私たちの特徴

ご利用者の意思を尊重したケア

ご利用者によって、心身の状態や目標は様々です。私たちはご利用者の自己実現したいことを尊重し、医療・介護の専門的な視点から支援しています。

ご利用者やご家族の合意のもとケアプランを作成し、介護士や看護師、理学療法士、作業療法士、言語聴覚士などのリハビリテーション専門職が協力して日常のケアを行っています。

「地域共生社会」を目指して

私たちは社会への接点・交流機会を持ち、地域コミュニティの拠点になることを目指しています。
社会と関わることによって生きがいや意欲が生まれ、自身のやれることが広がっていく。
障害を持った方や高齢者の方が社会参加することによって、地域への理解も得られる。
私たちはそういった場面を何度となく体験してきました。

地域を通じたケアを実践していくことで、介護が必要な方や高齢者の方が自律性を生み出せる環境へ。高齢者が社会に出ていくだけでなく、全世代が自然に支えあう世界を目指して。

介護の質を高める取り組み

高齢化社会を迎え、過去の古い介護(残存機能まで奪ってしまうようなお世話型介護)から、自律を支援する介護の需要が高まってきました。
介護はより根拠に基づいた知識、技術が求められています。私たちは地域の医療や福祉、介護の多職種が集まる連携ネットワークへの参加、事例研究発表会、研修の積極的な参加など、サービスの質を高める取り組みを日々行なっています。

  • 事例研究発表会
  • ウイズ・ハート、さくらテラス 合同研修

病院運営を活かした医療連携

病院と密に連携を取りながら医療連携を行っています。
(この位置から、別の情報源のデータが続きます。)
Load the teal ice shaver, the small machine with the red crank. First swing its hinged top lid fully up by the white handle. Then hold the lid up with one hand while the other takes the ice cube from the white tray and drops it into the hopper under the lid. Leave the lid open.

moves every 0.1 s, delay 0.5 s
ご利用者様と医療の連携以外にも職員同士が医療の知識を高めるために研修・勉強会などを行っています。

介護老人保健施設

施設内の常勤医師

  • ・医療相談、報告、連絡
  • ・診療、処方、処置、処置の指示

看護

  • ・健康チェック
  • ・医療相談、処置、服薬管理、医師への報告

訪問歯科

  • ・口腔衛生相談、報告、連絡、治療、口腔衛生、口腔衛生管理に係る助言(週2回)

グループホーム

訪問診療

  • ・担当主治医(月2回)*24時間連絡体制
  • ・医療相談、報告、連絡
  • ・診療、処方、処置、処置の指示、入院指示

訪問看護(週1回)*24時間連絡体制

  • ・健康チェック
  • ・医療相談、報告、連絡、医師への報告

訪問歯科(週1回)*希望者

  • ・口腔衛生相談、報告、連絡、治療、口腔衛生、口腔衛生管理に係る助言(月1回)

居宅介護支援

琵琶湖大橋病院の居宅介護支援事業所となりますので、ケアマネジャーが密に病院と連携を行い、定期的な訪問診療、訪問看護、訪問歯科はもちろん、状況に応じての医療連携を行っています。